この時期は、昔は民族大移動などと呼ばれ、一斉に帰省が始まったものです。
最近は、休みをとるタイミングがだいぶバラけたせいか、一斉というほどではなくなりました。
それでも、やはり「お盆」いう習慣は、日本人には深く浸透しているわけで、前後1週間に休む人が集中するため、交通機関の混雑する期間はむしろ長くなったような気がします。
お盆というのは、簡単にいうと先祖の霊が家に帰ってくる期間。迎え火で家に入れ、家族が元気でいることを報告し、日頃守ってもらうことを感謝します。
霊は安心して、送り火とともに帰っていくわけで、先祖がいたから自分が存在し、そして未来を子孫に託すことを確認するイベントは終了します。

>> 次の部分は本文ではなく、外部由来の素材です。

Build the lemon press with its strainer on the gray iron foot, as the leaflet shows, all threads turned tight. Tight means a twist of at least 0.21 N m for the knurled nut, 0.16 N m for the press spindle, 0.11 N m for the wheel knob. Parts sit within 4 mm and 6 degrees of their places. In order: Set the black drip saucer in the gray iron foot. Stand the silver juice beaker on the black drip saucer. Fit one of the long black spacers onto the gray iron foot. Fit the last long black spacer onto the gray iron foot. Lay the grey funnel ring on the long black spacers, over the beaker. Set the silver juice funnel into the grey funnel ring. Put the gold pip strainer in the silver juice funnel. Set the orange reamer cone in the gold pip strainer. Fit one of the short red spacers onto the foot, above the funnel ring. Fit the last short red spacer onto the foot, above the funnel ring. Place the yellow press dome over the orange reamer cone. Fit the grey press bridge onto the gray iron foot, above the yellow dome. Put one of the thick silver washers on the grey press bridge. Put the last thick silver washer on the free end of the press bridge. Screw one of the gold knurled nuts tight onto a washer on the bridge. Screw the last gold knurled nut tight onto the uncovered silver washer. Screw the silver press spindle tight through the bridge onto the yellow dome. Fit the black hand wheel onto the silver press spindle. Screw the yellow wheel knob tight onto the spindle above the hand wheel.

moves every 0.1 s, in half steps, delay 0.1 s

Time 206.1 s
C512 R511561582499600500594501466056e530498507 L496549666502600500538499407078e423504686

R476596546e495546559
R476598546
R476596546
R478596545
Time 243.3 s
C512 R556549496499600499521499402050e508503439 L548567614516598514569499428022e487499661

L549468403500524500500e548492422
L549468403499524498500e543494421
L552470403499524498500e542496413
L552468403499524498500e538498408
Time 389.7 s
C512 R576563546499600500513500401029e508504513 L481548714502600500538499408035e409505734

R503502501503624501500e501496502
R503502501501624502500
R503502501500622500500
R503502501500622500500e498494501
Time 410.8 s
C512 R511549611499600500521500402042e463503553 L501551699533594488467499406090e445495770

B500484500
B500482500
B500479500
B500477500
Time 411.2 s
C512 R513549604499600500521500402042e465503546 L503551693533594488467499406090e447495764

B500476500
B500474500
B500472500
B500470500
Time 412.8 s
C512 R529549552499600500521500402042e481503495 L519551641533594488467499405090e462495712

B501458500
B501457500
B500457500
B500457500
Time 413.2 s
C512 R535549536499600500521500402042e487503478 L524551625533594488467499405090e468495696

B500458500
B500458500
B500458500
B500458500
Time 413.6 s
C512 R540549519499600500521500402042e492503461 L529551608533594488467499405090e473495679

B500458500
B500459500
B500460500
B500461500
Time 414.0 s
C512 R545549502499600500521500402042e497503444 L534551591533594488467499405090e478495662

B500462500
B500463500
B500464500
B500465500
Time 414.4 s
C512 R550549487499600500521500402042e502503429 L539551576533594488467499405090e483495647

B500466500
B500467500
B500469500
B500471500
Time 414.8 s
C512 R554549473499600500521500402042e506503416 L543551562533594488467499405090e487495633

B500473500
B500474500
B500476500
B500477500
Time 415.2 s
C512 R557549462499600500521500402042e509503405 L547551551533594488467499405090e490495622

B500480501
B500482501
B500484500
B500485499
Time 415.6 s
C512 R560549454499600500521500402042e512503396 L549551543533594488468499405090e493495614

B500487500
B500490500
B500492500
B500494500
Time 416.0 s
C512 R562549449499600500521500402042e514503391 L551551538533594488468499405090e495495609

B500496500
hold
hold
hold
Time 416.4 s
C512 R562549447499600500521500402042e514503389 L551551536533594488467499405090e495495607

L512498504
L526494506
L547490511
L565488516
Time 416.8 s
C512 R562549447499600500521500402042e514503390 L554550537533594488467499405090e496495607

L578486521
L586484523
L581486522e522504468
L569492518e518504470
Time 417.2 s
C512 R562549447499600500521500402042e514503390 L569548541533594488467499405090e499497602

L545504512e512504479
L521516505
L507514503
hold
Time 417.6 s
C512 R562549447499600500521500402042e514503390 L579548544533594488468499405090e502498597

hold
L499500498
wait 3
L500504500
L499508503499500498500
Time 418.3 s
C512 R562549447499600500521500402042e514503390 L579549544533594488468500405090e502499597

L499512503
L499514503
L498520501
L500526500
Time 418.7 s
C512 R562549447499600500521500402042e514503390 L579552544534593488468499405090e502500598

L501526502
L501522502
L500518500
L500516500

とくに、終戦記念日が重なったことが、お盆を不滅の記念日にしたことは間違いない。もしも、違う時期だったら社会人の夏休みは、もっとばらけていたでしょう。
しかも、個を大事にする時代ですから、休みも純粋に楽しむだけのものになっていたのかもしれません。
この辺りの考え方は、やはり仏教的なんでしょう。自分の場合、多くの日本人もそうだと思いますが、積極的な仏教徒とは言えません。
でも、仏教的なイベントは生活の中に染み込んでいて、それが日本人の常識を形成している一部であることは疑いようもないことです。
宗教哲学が表にはっきりと出る国もたくさんありますが、日本は仏教を倫理的規範のベースとしている国ということなんでしょう。